To, czy rzeczywiście tak będzie, zależy od wielu czynników – jednym z nich jest odpowiednia długość poszczególnych sesji nauki i występujących między nimi przerw. Długi czy krótki seans?
Jakie obrać proporcje między odpoczynkiem a pracą, by wysiłek był najbardziej efektywny? Przy długotrwałej pracy fizycznej najlepsze rezultaty uzyskamy z pewnością stosując długie etapy działania i długie etapy odpoczynku. Czy tak samo jest w przypadku wysiłku umysłowego? Odpowiedź na to pytanie kryje się w specyfice ludzkich procesów pamięciowych – a konkretnie w tzw. „efekcie początku i końca". Jego istota tkwi w najlepszym zapamiętywaniu informacji podanych na początku i końcu seansu nauki – niezależnie od tego, czy będzie to wykład, przeczytany fragment podręcznika czy film szkoleniowy. Zjawisko to powstaje w wyniku efektu pierwszeństwa i świeżości, działających w ramach procesów poznawczych. Długi seans nauki sprawia, że dostarczamy sobie jednego początku i jednego końca, w trakcie których nasza percepcja funkcjonuje najwyżej. Tymczasem im więcej początków i końców pojawi się w tym samym czasie, tym więcej stworzymy sobie okazji do korzystania z możliwości lepszego zapamiętywania. A więc krótkie sesje nauki i krótkie przerwy to najefektywniejszy sposób przyswajania nowych informacji. Wyjątek od tej reguły stanowi stan flow, pozwalający na długotrwałą pracę bez jej przerywania i bez zmęczenia, ale to temat na odrębny artykuł...

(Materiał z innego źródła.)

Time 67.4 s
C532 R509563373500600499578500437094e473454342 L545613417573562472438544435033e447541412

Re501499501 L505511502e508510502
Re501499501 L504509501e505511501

Optymalny czas trwania seansu nauki
Ile powinien trwać seans nauki? Tyle samo, co przedział wysokiej koncentracji. Zależy on oczywiście od naszego wieku, umiejętności skupienia uwagi na jednej kwestii oraz silnej woli. Szacuje się go maksymalnie na 45 minut, ale w optymalnym wariancie przedział pracy intelektualnej trwa około 25–30 minut. Efektywność sesji uzależniona jest od umiejętności skupienia się na jednej rzeczy oraz odroczenia nagrody, którą jest przerwa, kończąca ten kilkudziesięciominutowy etap oraz to, na co chcemy ją przeznaczyć. Warto maksymalnie skoncentrować uwagę na realizowanym zadaniu, ponieważ włączanie w jeden seans nauki dodatkowych przyjemnych aktywności, takich jak sprawdzanie Facebooka czy pisanie smsów, obniża skuteczność samego procesu i sprzyja powierzchownym operacjom umysłowym – jak twierdzi Manfred Spitzer, uznawany za jeden z autorytetów neurodydaktyki.